You are currently browsing the daily archive for March 23rd, 2008.
Luke’s father came down from Manchester and being my first Easter away from family ever, I decided to cook a nice dinner for the house. Fortunately, my own father gave some wonderful advice on recipes and helped me along (First piece of advice: Leg of Lamb is great. Second piece of advice: English shoppers are determined and relentless. Have a second choice). At his suggestion, I tried a Pork Tenderloin with Apples and Potatoes (with beans and carrots as sides). The meal turned out wonderfully, and the new potatoes were marvelous.

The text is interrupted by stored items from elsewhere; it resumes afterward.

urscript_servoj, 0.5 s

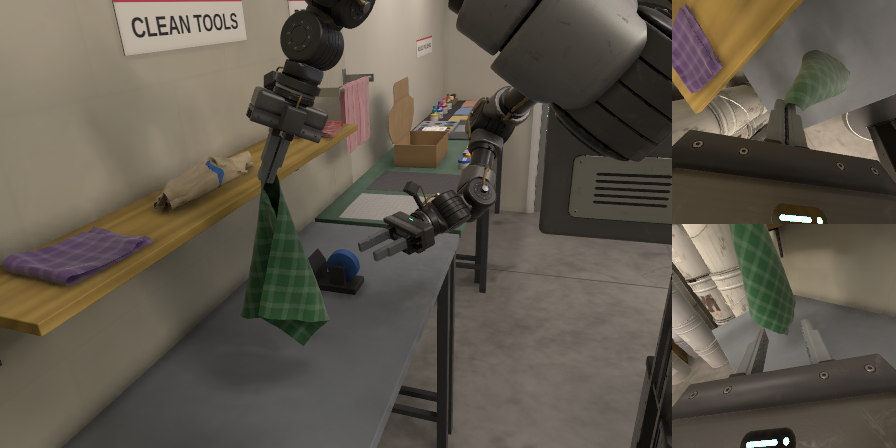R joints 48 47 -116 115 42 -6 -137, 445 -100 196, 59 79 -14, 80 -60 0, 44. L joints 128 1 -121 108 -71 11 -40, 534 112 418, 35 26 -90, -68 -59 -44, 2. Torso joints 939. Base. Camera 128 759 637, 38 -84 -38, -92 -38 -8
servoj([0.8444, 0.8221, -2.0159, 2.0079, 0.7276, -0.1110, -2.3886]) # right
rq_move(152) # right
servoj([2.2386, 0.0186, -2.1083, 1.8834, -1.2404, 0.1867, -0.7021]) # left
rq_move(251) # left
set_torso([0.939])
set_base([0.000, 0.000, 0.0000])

Notes on the recipe: the pork seemed slightly overdone, maybe one should try slightly less than the 50-55 minutes in the oven. The potatoes were absolutely delicious and were perfectly cooked (and disappeared immediately). Lastly, although Luke was very ill and didn’t eat much (which is why he doesn’t show up in the photos), the recipe seemed more on the 6 people side. This may change on the amount of sides, but we certainly have loads of delicious leftovers. A all-around success, I would definitely try this recipe again.

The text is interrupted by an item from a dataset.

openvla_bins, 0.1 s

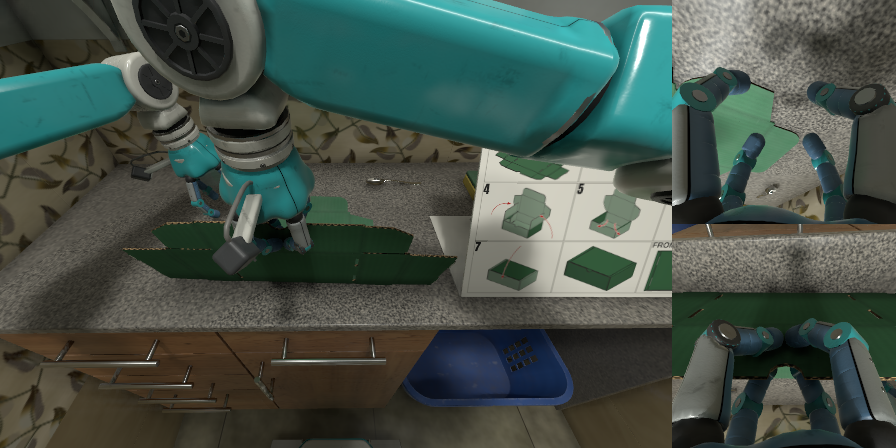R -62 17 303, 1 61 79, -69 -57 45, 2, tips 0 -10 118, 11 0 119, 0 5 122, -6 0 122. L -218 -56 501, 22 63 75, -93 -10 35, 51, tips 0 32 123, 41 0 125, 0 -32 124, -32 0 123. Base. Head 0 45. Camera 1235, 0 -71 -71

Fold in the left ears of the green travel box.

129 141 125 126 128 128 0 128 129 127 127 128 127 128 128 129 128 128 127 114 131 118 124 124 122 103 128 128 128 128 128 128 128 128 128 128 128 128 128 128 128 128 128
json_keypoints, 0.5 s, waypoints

A note for the photo-inclined (probably only Robert): unfortunately I can’t claim ownership of the good shots here. The blown out flashed shots were both mine (the shadows in the knife shot are quite bothering), while the perfect food shots were taken by Becky.
Not much to report, but we took a quick trip to Lincoln. Parts were fantastic, parts were difficult. The nice part was Lincoln itself. The difficult part was everything else. It rained very heavily most of the day, we couldn’t figure out the parking, and it was freezing cold (about 0C). Being Wisconsinites, the cold shouldn’t have presented much of an issue, but we dressed for English rain, leaving us shivering most of the day.
The highlight was the medieval Bishop’s Palace. Lincoln used to be a very rich and powerful diocese (reaching from the Thames to the Humber), and the church built a magnificent palace (mostly constructed by Bishop Robert de Chesney and Bishop St Hugh from 1155 - 1200). Unfortunately, war and crown intervened and ruined much of the structure. Henry VIII’s seizure of church lands removed the supply of money to pay for the site. Later, the Royalists in the English Civil War sacked the building, mainly by violently stripping the lead roof and plumbing fittings, which left the weather to do the rest. The site has since been picked up the English Heritage Foundation (since the church doesn’t want to pay for upkeep) who have done a magnificent job turning it into a topnotch tourist attraction. The admission includes an excellent audio tour of the site, and is well worth following. While marvelous, the only shortcoming was the lack of access to the the Victorian Bishop’s Chapel (built over the medieval service halls) because it is still in use by the current bishop.

A View of the Lower East Hall, with the well at the end.

A view of the ruined palace from Bishop Alnwick’s Tower and The Central Column in the Chapter House.
The rest of the day was screwy because of our adventure timing events. Being Sunday, the Cathedral was busy with service, but we snuck in during an intermission. Of note were the Lincoln Imp and the Chapter House (which was used as a double for Westminster Abbey’s Chapter House). It was beautiful, yet incredibly dark (so the photos came out slightly blurry from the handheld long exposure). To warm up, we had lunch and beers at two local pubs (The Strugglers Inn was the CAMRA recommended one*), but missed entrance to the Castle. To make us more upset, not only is the Castle an amazing building with a long and morbid history, but also houses one of the only four copies of the Magna Carta (owned by the Cathedral since 4 days after the signing in 1215).
* Note to selves: Pubs serve Sunday lunch generally until 2-2:30. Arrive early (since the pub had the most amazing sounding menu, that they refused to serve us).